Profitability and innovation are key to long-term sustainability

“Model Forests are uniquely positioned,” said Richard Verbisky, head of the IMFN Secretariat. “They are first and foremost an organization at the landscape level, but they are also tied, nationally, sub-nationally and internationally, to policies.”

“To be able to come to an event like this and make these linkages between things being done at the landscape level and make some national or international impacts – I think that is pretty special.”

With cuts to international development aid, conversations are angling toward how Model Forests and other community-led environmental work can be self-sustaining to bolster local economies and ensure long-lasting restoration to contribute to global goals. 

“We need to try to prop up domestic investments into forestry and forest management,” said Peter Minang, director of Africa for CIFOR-ICRAF. “To do that, we need to adopt an approach that informs governments of the returns on investments in forestry.” 

Conversations on self-sustaining restoration work and adapting to changes in international funding will continue at GLF Africa 2025 later this month.

“Funding must be sustainable and self-sustaining, and it must be paired with solid governance,” said Giuliana Torta, principal administrator for the European Commission on International Adaptation. 
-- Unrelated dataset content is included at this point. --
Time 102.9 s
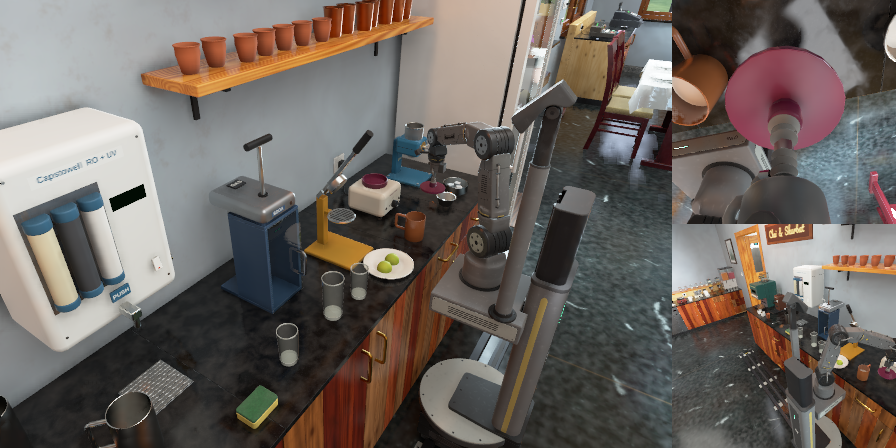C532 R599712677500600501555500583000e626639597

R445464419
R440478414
Furthermore, to create long-term positive change, many advocated for embracing new technologies and innovation to support land stewardship. 

“People need training to use new technologies in their day-to-day activities so communities can use these tools at large rather than delegating this to specialists,” said Pineau.
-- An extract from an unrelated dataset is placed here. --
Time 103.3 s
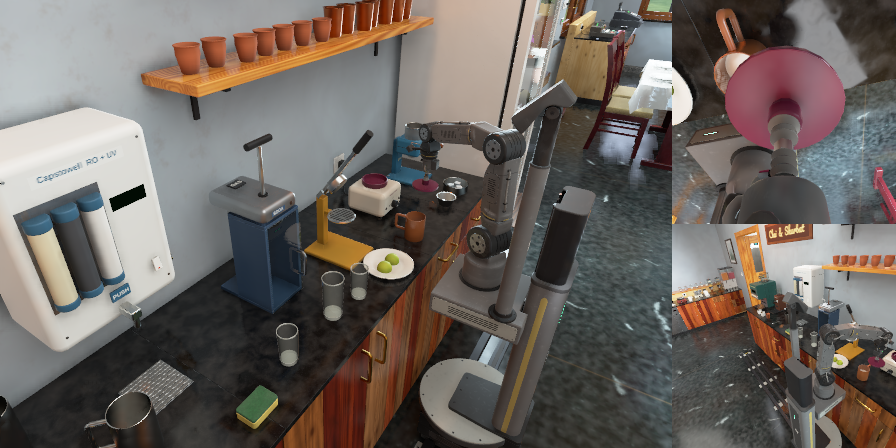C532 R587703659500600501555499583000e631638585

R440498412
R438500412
“Technology is not really good unless it can be used by people.”

Because it is people like forest practitioners and rural communities, such as those who make up the IMFN, who are at the heart of restoration, conservation and sustainable forest management.

Lara Steil, a forestry officer for the Global Fire Management Hub of the Food and Agriculture Organization (FAO), said it well:

“If we want to promote global change, we need to promote local changes.”